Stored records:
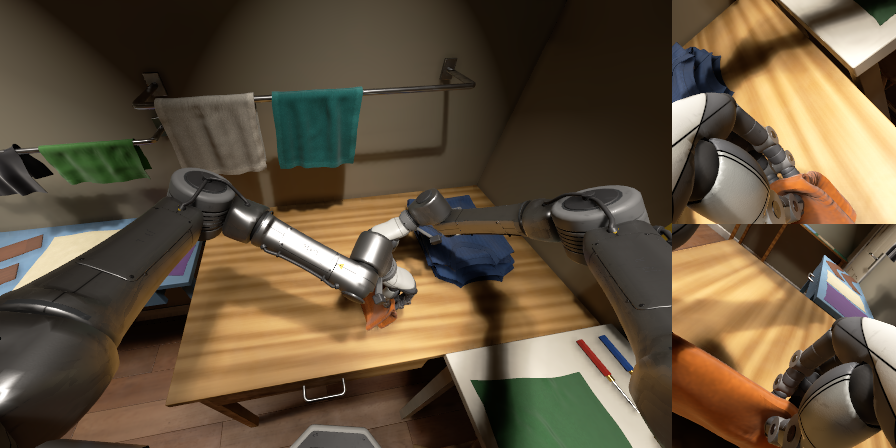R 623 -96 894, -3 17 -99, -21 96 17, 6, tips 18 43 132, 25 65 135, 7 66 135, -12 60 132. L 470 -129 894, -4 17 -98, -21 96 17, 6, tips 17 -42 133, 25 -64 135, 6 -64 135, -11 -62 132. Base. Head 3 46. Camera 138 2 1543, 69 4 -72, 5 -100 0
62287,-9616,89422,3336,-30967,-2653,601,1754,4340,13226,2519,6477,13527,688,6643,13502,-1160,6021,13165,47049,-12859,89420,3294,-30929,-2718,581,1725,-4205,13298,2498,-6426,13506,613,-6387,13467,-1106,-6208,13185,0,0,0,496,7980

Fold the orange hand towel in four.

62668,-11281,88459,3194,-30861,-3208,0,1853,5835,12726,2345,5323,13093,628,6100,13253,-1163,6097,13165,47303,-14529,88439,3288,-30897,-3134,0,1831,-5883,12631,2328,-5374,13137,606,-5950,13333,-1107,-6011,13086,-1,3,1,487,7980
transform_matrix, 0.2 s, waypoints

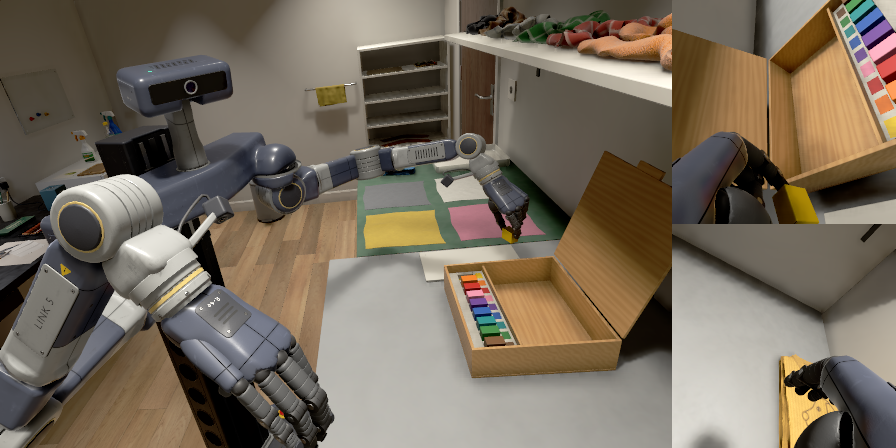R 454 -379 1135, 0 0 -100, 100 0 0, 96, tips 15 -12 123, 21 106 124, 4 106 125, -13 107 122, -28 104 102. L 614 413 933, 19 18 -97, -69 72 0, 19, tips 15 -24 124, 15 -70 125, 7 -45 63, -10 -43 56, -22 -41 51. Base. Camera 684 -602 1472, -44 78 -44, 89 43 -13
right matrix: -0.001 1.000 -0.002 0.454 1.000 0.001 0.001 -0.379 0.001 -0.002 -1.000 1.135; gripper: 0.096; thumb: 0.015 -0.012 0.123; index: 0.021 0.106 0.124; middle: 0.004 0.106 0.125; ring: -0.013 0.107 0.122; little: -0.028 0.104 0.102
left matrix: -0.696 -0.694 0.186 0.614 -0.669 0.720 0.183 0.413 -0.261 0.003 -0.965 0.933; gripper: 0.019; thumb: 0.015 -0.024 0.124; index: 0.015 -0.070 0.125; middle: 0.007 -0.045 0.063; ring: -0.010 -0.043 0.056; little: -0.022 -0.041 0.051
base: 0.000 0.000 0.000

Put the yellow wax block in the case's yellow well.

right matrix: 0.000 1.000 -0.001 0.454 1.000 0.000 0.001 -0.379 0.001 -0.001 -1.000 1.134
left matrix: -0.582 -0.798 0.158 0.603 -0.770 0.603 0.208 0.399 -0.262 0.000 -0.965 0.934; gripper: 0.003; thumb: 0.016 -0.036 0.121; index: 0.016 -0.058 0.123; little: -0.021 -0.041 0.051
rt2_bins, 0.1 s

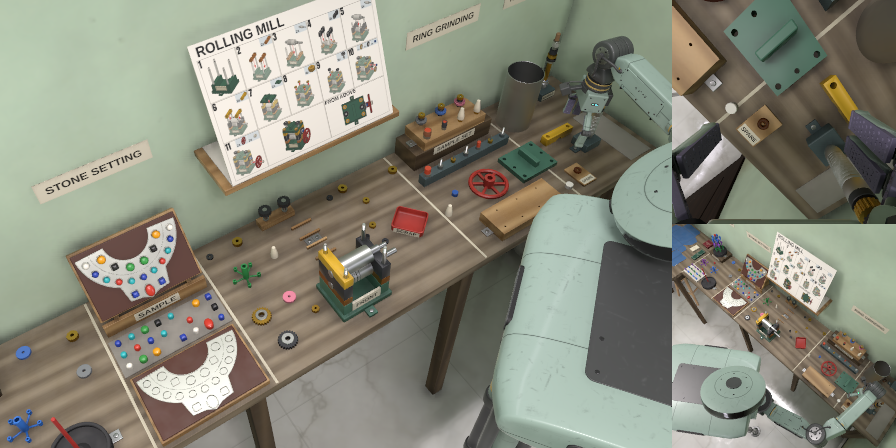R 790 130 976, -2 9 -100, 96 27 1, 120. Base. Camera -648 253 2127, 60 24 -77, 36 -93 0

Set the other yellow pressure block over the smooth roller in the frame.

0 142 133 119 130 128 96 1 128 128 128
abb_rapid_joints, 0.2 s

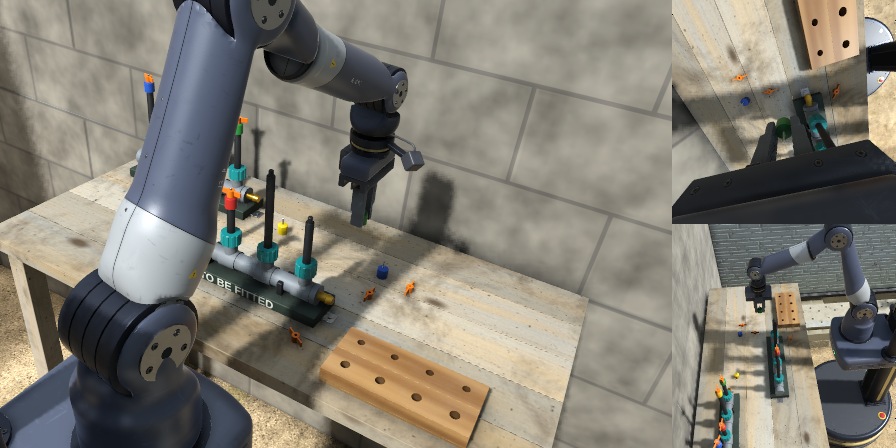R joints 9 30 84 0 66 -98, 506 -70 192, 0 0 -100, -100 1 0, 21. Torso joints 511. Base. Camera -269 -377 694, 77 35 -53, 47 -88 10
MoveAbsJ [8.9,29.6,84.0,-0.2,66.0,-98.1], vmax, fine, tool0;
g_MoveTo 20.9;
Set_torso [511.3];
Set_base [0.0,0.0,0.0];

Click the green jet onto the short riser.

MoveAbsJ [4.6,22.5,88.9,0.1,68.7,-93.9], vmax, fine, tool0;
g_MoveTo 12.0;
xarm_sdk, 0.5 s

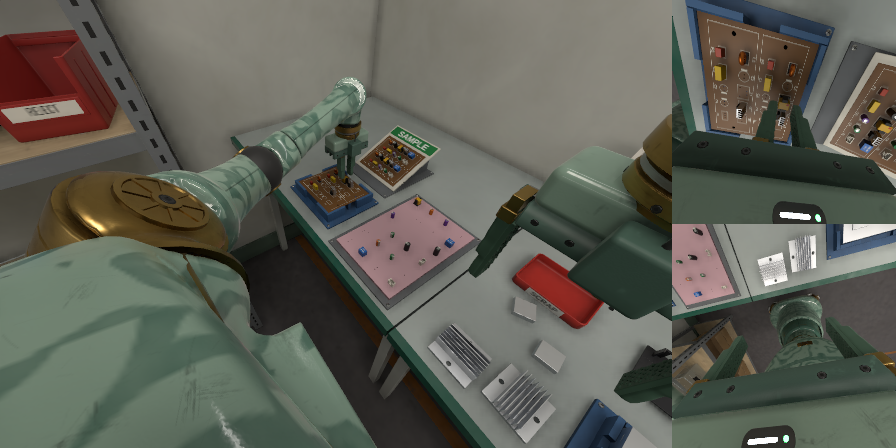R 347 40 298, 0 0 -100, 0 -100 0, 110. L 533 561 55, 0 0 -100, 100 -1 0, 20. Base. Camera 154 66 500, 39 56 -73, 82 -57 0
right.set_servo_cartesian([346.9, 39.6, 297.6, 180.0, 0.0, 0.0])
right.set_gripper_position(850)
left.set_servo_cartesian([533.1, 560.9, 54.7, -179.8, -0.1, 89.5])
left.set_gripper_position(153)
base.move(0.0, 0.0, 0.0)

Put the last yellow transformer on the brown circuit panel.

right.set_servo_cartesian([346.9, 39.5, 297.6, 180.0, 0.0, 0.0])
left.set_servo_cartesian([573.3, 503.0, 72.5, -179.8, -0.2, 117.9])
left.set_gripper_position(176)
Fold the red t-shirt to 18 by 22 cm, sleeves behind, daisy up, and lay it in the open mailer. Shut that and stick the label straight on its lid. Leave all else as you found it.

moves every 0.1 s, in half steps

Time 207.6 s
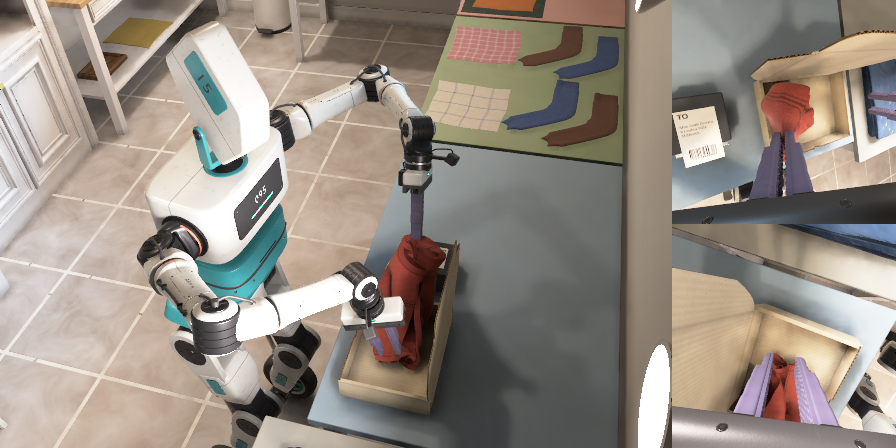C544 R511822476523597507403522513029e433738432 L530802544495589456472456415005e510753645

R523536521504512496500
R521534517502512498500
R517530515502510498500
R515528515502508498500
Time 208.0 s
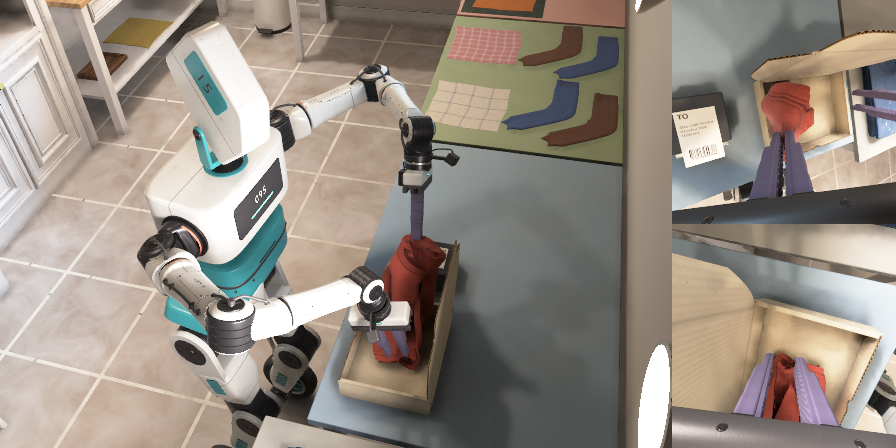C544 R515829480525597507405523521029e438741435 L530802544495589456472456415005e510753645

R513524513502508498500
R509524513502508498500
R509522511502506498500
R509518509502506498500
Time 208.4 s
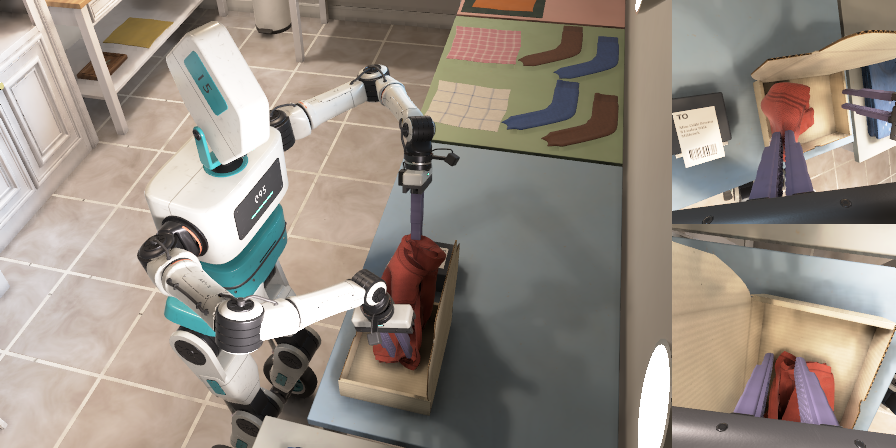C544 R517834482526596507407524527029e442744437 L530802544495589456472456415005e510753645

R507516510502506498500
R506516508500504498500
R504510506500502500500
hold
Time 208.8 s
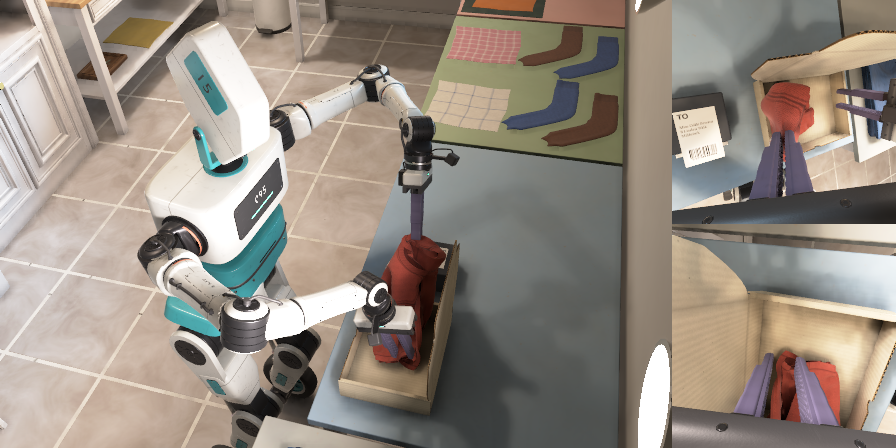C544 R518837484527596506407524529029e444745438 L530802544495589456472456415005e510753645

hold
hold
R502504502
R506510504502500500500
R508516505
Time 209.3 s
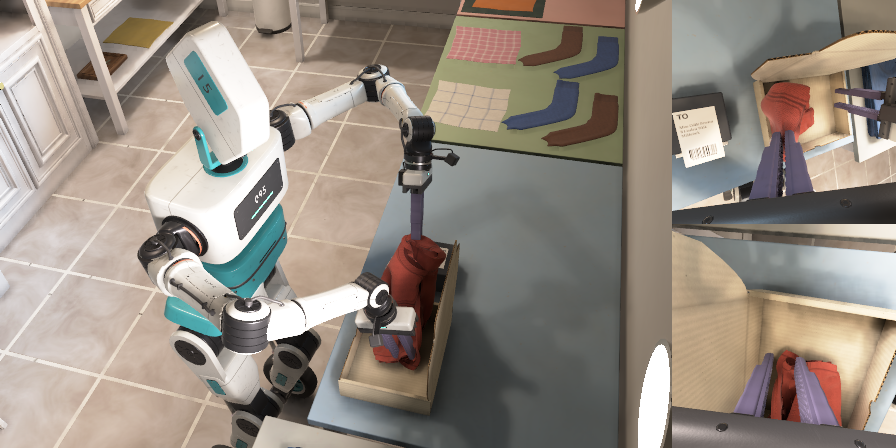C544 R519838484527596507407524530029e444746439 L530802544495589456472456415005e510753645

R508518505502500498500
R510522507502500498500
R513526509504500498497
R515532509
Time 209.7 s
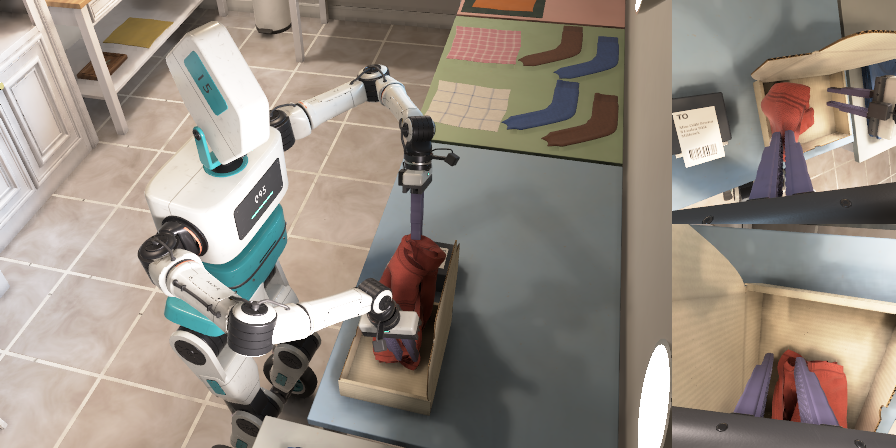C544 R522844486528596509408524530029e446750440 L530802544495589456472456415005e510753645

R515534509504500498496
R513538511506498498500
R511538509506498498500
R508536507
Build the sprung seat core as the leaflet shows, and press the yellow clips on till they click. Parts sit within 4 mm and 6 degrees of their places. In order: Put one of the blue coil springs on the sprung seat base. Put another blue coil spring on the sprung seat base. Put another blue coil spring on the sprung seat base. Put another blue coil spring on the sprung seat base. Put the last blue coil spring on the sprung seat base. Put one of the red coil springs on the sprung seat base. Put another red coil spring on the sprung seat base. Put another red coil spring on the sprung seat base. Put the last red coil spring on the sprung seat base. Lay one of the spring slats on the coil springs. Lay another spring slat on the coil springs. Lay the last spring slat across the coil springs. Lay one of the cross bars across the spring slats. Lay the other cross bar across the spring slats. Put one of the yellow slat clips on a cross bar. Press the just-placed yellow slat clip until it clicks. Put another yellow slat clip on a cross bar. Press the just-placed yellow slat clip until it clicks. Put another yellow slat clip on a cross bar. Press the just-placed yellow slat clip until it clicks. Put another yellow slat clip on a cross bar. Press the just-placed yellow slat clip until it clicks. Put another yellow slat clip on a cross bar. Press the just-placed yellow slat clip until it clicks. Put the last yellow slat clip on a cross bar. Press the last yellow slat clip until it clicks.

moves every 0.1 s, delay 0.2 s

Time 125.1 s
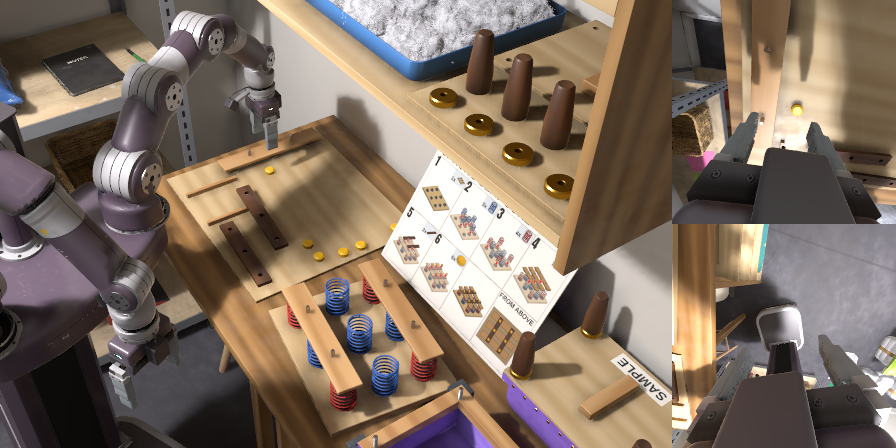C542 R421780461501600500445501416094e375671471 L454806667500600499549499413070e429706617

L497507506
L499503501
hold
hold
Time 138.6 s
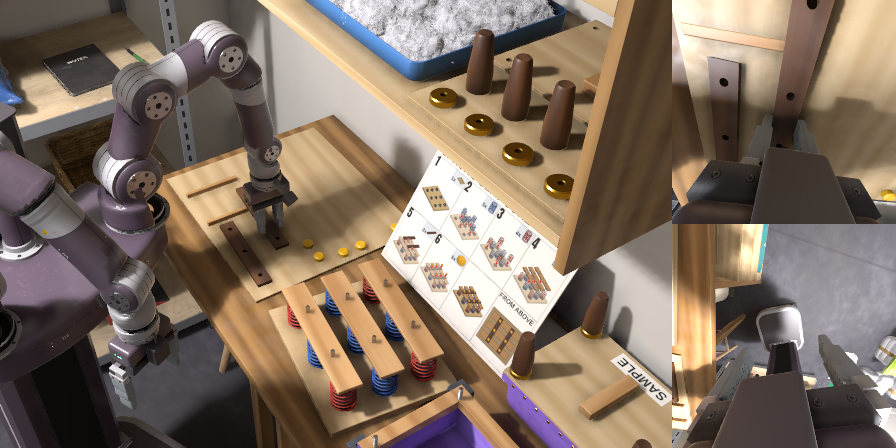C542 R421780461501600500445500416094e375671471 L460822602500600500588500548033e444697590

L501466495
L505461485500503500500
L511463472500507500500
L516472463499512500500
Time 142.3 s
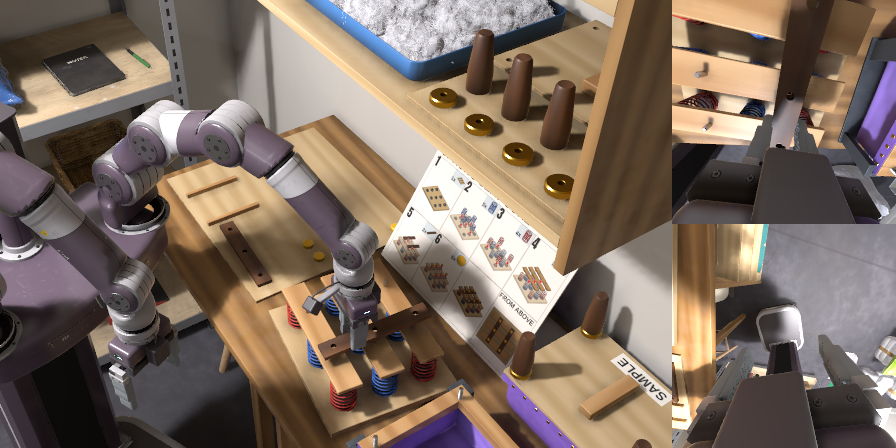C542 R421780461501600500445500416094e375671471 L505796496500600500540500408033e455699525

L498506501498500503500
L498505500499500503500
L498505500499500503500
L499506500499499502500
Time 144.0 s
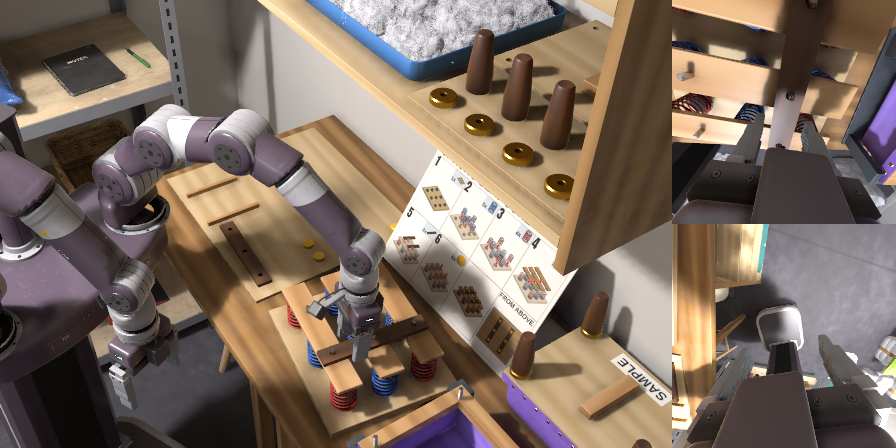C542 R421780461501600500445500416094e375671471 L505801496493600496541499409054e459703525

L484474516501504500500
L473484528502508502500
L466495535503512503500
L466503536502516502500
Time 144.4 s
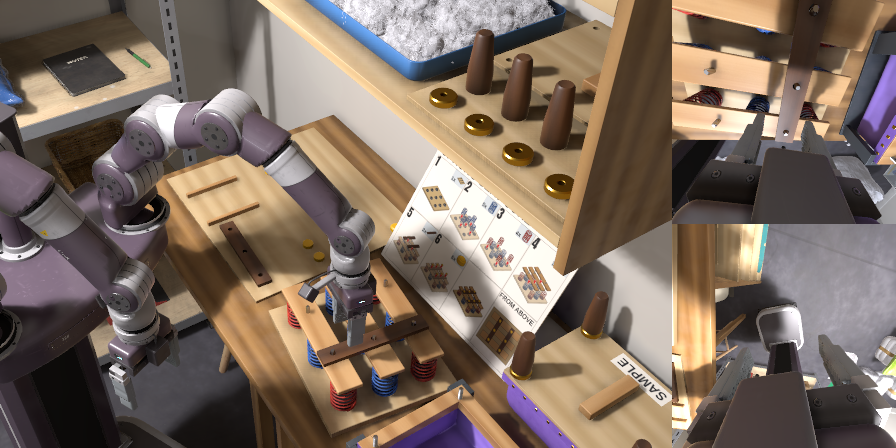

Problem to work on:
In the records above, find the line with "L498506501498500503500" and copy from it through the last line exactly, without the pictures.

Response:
L498506501498500503500
L498505500499500503500
L498505500499500503500
L499506500499499502500
Time 144.0 s
C542 R421780461501600500445500416094e375671471 L505801496493600496541499409054e459703525

L484474516501504500500
L473484528502508502500
L466495535503512503500
L466503536502516502500
Time 144.4 s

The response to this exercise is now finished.